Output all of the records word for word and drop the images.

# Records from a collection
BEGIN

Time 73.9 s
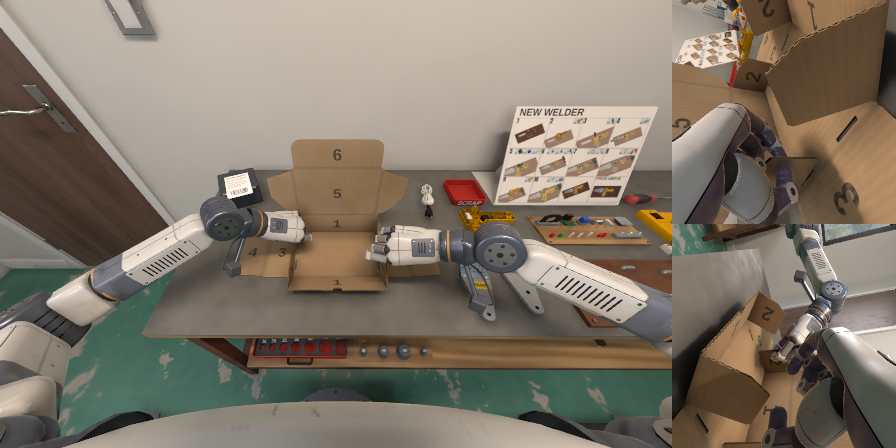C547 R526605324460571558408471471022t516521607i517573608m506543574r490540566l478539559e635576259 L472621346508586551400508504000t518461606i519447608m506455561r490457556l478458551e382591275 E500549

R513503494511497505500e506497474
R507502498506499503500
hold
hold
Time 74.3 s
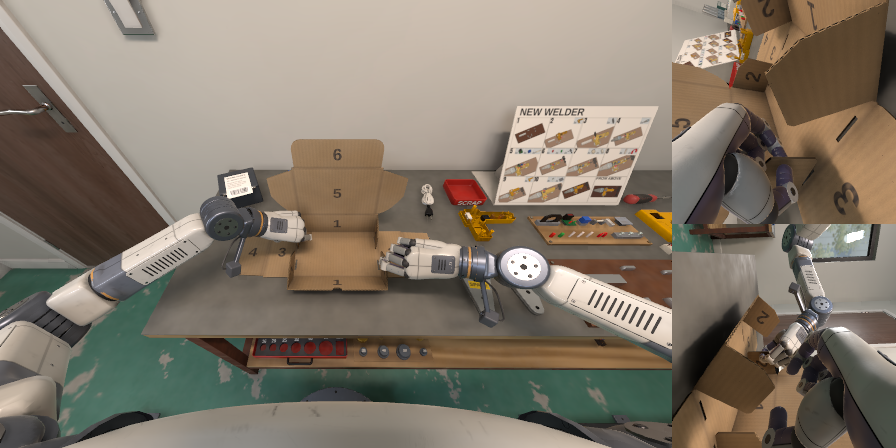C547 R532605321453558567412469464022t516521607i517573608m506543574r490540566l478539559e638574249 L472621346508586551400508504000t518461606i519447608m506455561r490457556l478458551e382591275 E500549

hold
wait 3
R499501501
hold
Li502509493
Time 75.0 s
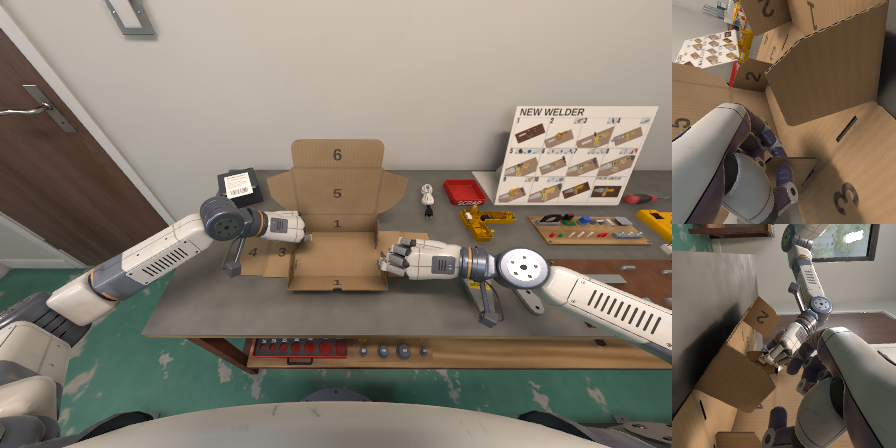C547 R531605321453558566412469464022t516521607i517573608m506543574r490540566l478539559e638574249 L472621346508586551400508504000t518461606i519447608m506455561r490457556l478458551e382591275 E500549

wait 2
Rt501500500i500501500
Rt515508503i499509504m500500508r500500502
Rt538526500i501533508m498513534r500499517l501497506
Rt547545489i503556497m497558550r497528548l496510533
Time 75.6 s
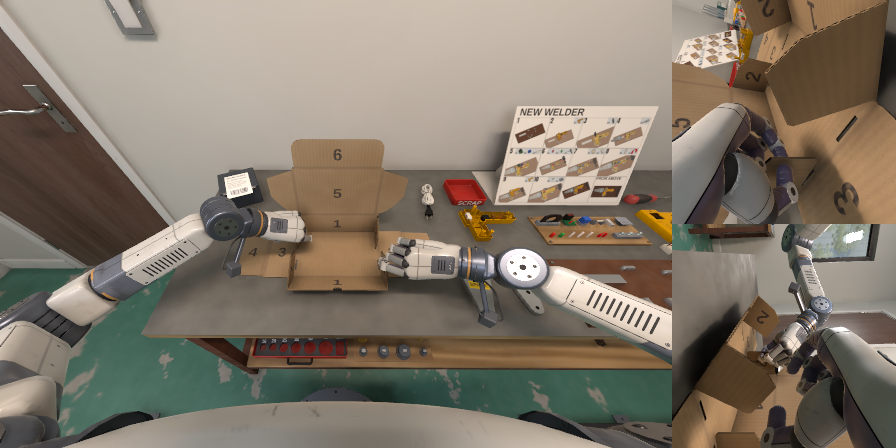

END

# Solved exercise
Time 73.9 s
C547 R526605324460571558408471471022t516521607i517573608m506543574r490540566l478539559e635576259 L472621346508586551400508504000t518461606i519447608m506455561r490457556l478458551e382591275 E500549

R513503494511497505500e506497474
R507502498506499503500
hold
hold
Time 74.3 s
C547 R532605321453558567412469464022t516521607i517573608m506543574r490540566l478539559e638574249 L472621346508586551400508504000t518461606i519447608m506455561r490457556l478458551e382591275 E500549

hold
wait 3
R499501501
hold
Li502509493
Time 75.0 s
C547 R531605321453558566412469464022t516521607i517573608m506543574r490540566l478539559e638574249 L472621346508586551400508504000t518461606i519447608m506455561r490457556l478458551e382591275 E500549

wait 2
Rt501500500i500501500
Rt515508503i499509504m500500508r500500502
Rt538526500i501533508m498513534r500499517l501497506
Rt547545489i503556497m497558550r497528548l496510533
Time 75.6 s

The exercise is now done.